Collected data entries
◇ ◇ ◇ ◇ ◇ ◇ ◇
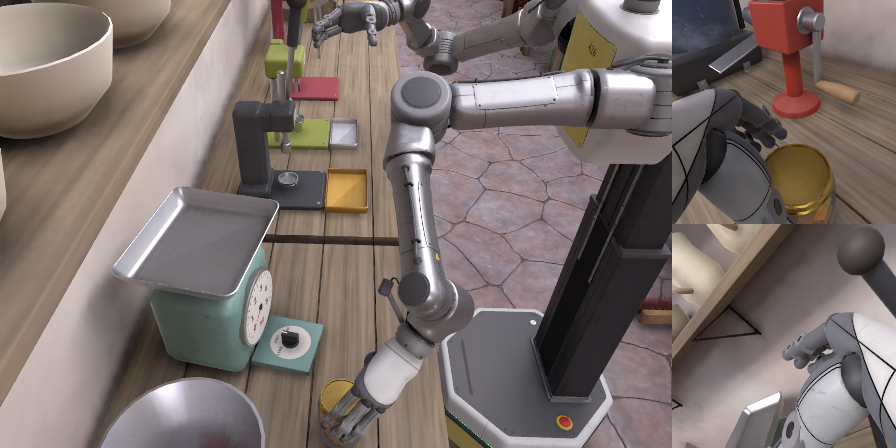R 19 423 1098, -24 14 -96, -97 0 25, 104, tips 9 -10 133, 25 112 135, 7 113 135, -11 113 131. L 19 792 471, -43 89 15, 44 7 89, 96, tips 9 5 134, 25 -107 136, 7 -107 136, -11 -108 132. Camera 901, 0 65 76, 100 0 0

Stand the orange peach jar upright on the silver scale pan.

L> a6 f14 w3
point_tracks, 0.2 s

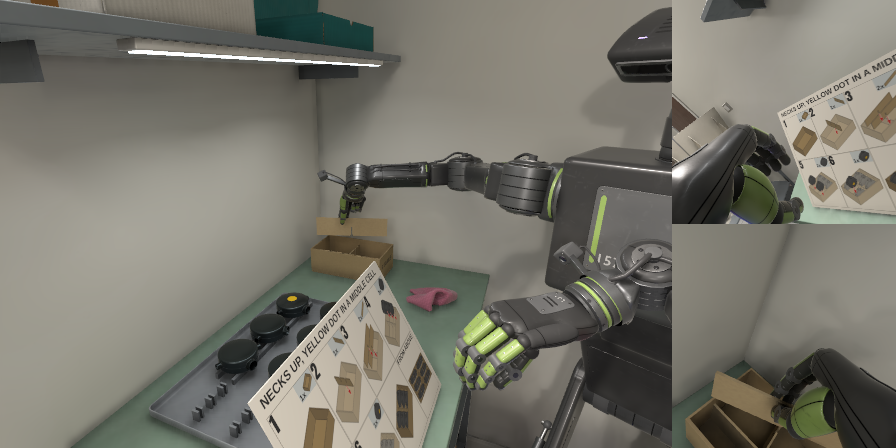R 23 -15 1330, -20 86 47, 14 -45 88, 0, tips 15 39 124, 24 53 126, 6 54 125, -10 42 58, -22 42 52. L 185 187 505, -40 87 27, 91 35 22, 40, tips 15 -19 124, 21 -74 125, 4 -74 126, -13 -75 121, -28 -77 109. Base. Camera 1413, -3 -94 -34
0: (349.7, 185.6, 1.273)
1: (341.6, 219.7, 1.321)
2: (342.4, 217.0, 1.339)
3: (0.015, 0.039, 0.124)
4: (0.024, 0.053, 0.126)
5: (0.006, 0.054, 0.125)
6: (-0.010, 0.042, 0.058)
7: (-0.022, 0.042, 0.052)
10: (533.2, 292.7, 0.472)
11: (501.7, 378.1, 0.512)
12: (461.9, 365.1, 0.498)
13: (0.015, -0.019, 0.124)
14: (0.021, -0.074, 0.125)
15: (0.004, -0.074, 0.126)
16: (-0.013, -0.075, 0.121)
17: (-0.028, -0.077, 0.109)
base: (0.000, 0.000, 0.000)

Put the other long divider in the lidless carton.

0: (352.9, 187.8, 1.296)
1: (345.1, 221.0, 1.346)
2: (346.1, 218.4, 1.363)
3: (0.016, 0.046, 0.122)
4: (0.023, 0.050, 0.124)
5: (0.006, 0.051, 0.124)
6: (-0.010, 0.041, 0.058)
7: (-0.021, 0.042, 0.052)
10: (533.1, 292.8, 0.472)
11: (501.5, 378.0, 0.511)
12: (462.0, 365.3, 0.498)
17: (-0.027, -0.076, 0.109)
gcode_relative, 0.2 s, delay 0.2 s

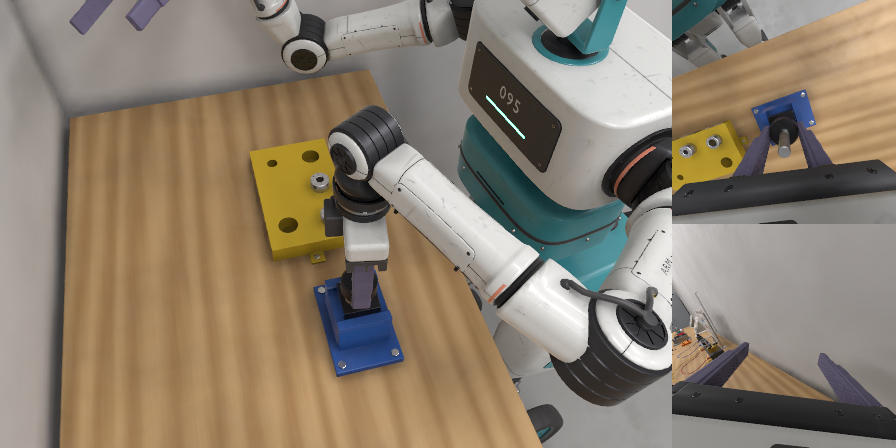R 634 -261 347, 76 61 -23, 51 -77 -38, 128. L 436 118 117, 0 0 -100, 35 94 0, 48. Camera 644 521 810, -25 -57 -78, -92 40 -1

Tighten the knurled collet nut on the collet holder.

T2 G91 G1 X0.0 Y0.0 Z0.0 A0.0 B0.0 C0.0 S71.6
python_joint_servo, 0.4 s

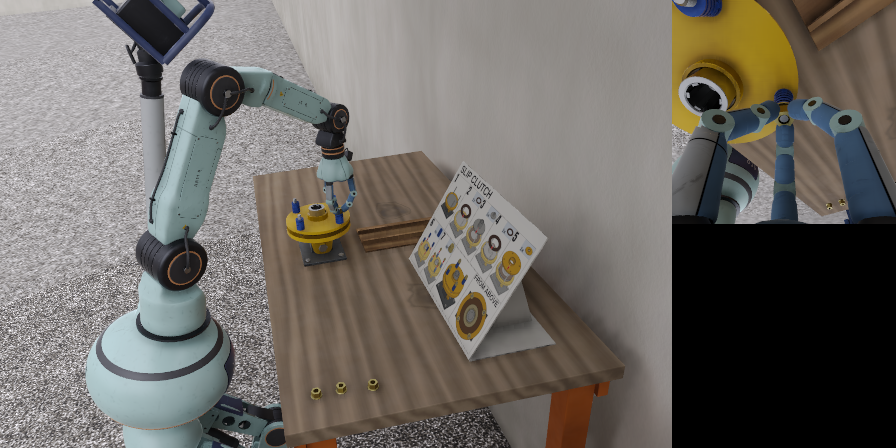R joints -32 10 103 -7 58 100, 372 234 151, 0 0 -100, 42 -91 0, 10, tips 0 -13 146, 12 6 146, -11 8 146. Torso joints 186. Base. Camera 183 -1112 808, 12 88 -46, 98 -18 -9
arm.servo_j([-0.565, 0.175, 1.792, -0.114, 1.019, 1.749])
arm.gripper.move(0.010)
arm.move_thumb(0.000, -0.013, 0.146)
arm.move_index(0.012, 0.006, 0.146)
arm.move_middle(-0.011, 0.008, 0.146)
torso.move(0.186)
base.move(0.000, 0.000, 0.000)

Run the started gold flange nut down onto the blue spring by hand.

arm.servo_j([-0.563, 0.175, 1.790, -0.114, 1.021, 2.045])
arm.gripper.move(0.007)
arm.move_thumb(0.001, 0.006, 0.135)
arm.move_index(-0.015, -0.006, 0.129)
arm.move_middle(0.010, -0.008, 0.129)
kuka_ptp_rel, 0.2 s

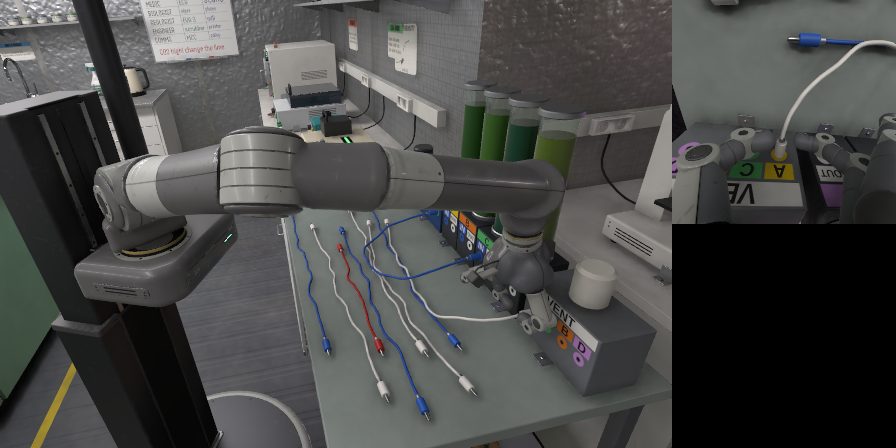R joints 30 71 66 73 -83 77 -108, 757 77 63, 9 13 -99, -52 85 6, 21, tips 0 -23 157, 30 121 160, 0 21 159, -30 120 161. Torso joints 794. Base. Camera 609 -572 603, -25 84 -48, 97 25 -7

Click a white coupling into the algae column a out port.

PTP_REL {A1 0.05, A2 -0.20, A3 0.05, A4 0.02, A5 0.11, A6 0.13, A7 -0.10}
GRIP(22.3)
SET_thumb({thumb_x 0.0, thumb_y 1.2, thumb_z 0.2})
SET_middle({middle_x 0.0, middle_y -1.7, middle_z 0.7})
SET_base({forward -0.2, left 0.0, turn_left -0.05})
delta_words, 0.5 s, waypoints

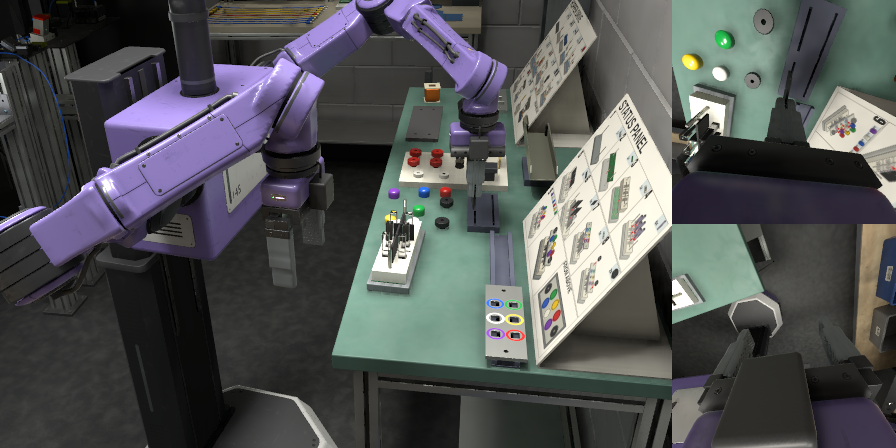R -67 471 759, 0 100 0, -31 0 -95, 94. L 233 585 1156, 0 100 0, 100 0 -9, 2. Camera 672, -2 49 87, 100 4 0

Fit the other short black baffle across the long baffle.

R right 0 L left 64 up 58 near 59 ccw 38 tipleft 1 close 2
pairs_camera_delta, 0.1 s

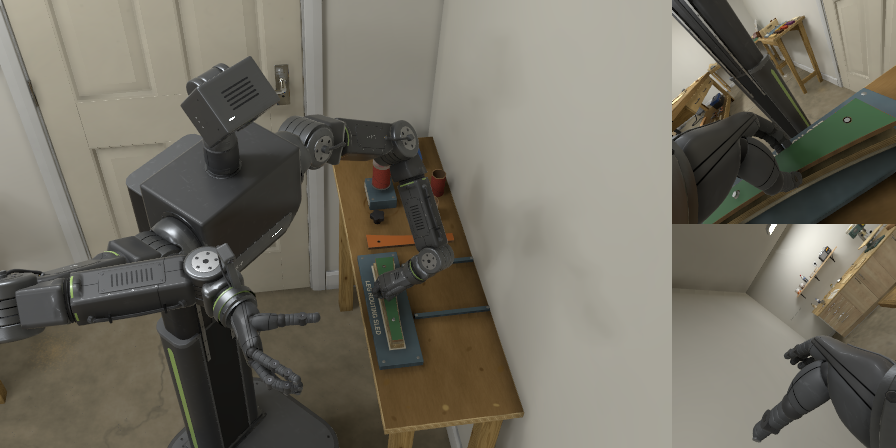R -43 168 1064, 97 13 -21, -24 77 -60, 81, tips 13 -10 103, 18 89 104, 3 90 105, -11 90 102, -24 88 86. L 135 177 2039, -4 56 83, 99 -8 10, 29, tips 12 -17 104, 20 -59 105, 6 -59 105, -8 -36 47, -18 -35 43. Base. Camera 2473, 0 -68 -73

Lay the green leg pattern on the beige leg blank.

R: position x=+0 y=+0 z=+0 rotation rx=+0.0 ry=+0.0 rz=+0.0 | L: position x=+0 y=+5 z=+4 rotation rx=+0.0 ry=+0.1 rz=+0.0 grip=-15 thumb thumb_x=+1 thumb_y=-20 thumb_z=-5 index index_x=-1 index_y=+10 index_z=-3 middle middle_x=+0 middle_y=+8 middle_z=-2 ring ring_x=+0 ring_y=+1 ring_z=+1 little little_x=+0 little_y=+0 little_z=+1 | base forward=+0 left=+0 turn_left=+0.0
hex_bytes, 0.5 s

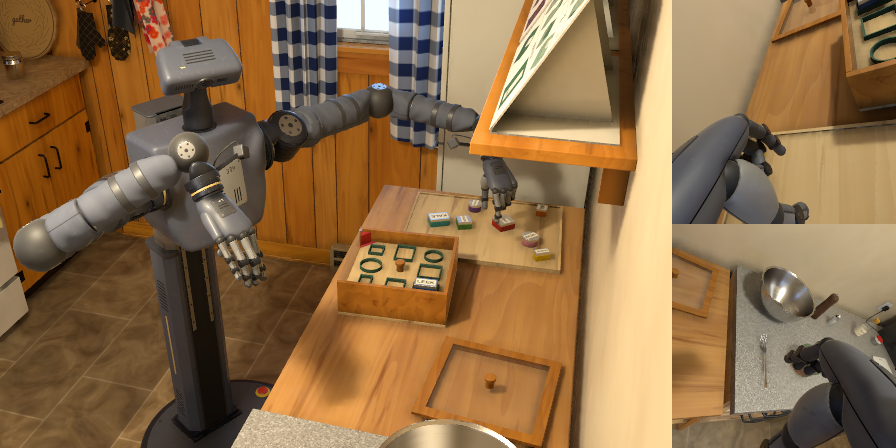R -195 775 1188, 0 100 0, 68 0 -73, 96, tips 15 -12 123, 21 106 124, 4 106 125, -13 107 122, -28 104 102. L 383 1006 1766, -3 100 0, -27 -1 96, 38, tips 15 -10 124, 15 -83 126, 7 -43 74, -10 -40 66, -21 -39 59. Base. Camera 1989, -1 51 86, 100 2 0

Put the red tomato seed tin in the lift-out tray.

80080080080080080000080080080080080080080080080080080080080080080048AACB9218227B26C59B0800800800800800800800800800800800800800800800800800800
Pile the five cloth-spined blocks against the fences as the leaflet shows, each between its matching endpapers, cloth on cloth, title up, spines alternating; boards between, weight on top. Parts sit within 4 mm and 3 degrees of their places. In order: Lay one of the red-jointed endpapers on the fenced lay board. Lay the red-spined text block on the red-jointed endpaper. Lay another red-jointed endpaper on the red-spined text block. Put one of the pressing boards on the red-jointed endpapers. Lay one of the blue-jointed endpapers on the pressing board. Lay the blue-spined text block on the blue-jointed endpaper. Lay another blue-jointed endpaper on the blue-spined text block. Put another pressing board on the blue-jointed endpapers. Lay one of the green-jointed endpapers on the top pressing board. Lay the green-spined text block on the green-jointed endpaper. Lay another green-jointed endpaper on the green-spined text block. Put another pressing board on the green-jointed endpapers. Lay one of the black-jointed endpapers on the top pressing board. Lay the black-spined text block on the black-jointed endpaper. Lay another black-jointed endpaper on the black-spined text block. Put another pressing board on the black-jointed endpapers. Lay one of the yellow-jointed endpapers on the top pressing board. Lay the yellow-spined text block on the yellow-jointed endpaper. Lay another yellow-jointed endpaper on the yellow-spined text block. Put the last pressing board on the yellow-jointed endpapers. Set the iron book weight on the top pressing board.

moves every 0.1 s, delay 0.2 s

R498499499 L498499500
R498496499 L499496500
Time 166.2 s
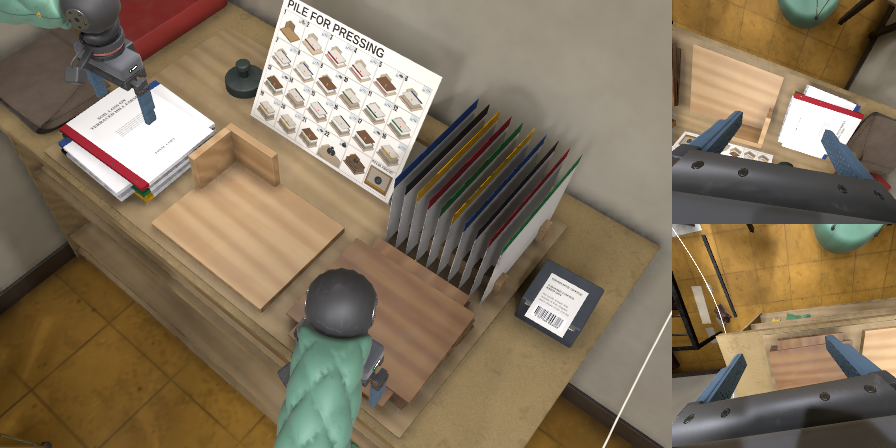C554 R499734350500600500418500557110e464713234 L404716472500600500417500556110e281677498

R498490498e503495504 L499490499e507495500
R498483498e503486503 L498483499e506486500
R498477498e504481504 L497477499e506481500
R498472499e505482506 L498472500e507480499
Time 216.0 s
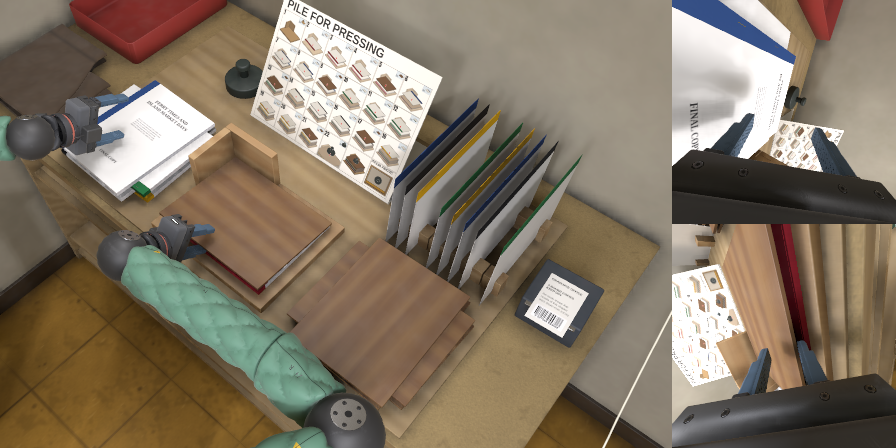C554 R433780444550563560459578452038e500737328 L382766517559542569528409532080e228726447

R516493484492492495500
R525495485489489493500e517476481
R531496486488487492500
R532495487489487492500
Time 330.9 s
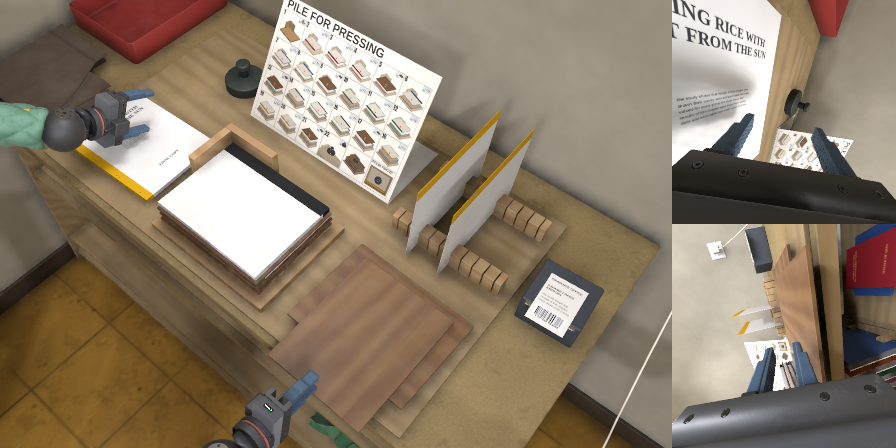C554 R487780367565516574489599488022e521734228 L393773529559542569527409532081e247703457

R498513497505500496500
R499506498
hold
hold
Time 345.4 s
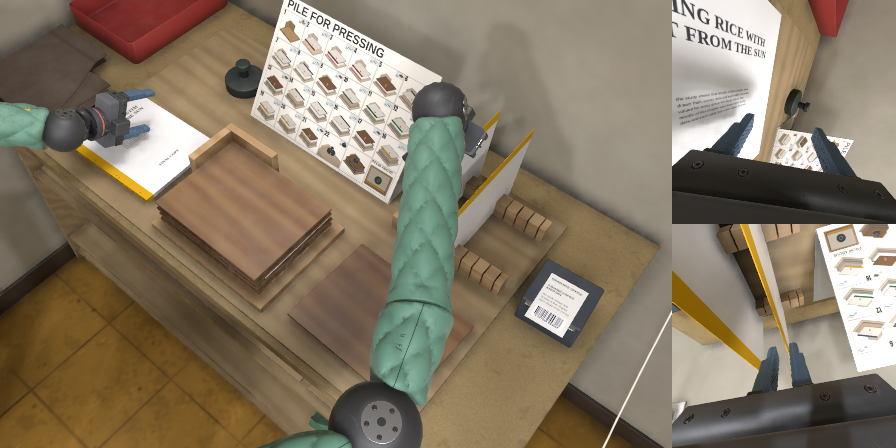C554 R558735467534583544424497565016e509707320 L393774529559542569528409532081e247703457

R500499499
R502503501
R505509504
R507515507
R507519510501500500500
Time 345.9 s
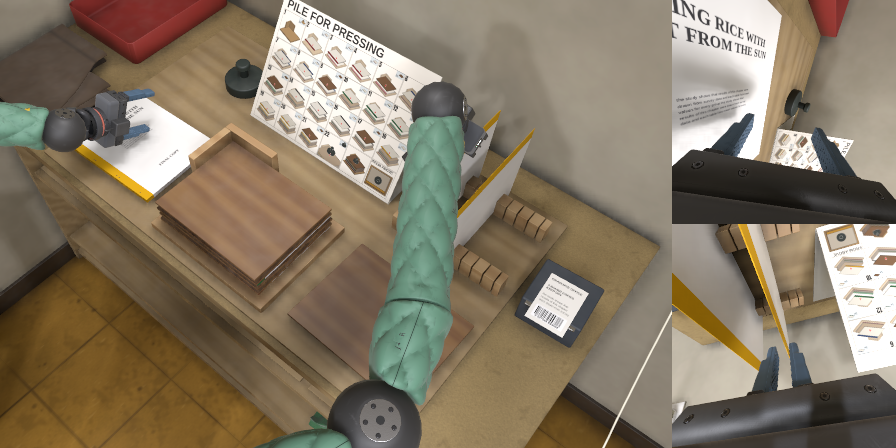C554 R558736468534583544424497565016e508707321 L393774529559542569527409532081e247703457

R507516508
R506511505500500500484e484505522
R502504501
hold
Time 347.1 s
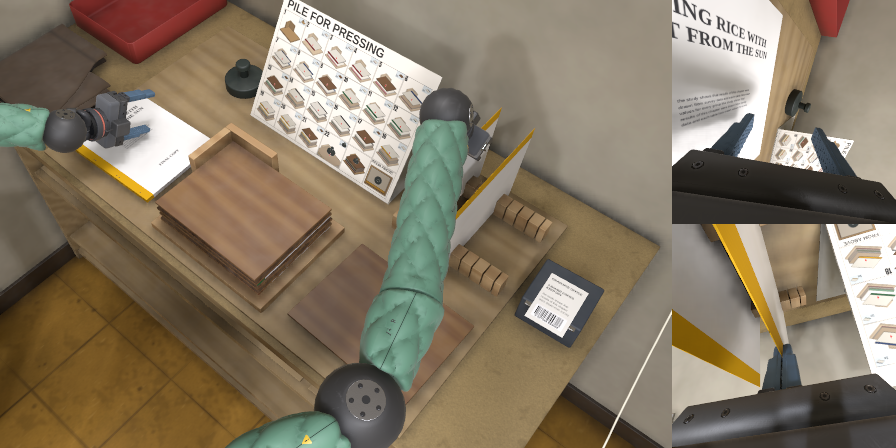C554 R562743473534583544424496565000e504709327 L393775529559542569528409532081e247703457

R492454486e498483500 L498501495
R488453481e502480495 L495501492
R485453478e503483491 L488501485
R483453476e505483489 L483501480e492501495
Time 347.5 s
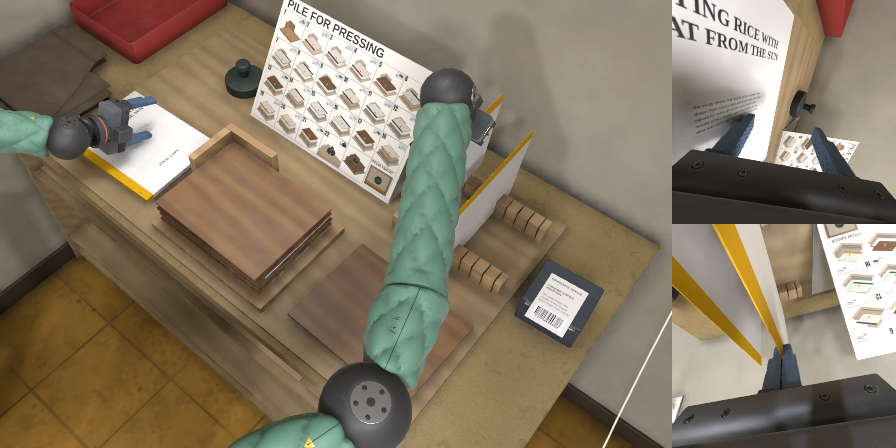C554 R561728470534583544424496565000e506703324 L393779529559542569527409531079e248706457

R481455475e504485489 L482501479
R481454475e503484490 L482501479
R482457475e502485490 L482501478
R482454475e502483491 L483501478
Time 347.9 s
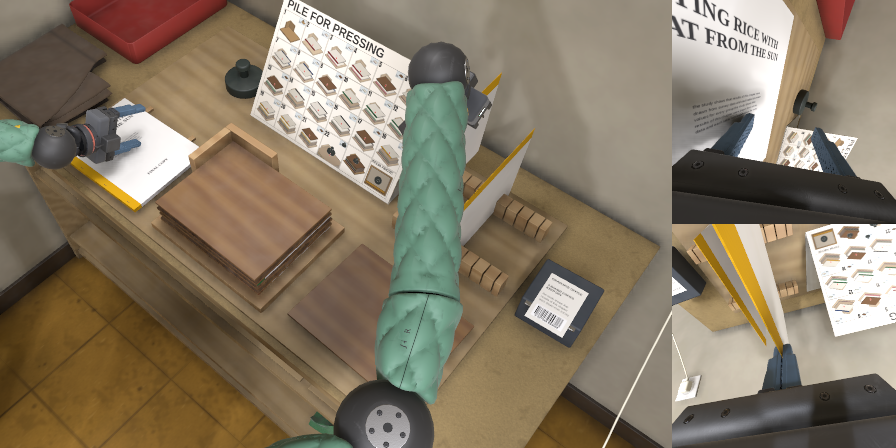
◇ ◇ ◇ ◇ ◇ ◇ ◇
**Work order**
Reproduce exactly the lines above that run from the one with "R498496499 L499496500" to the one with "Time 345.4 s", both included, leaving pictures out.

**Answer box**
R498496499 L499496500
Time 166.2 s
C554 R499734350500600500418500557110e464713234 L404716472500600500417500556110e281677498

R498490498e503495504 L499490499e507495500
R498483498e503486503 L498483499e506486500
R498477498e504481504 L497477499e506481500
R498472499e505482506 L498472500e507480499
Time 216.0 s
C554 R433780444550563560459578452038e500737328 L382766517559542569528409532080e228726447

R516493484492492495500
R525495485489489493500e517476481
R531496486488487492500
R532495487489487492500
Time 330.9 s
C554 R487780367565516574489599488022e521734228 L393773529559542569527409532081e247703457

R498513497505500496500
R499506498
hold
hold
Time 345.4 s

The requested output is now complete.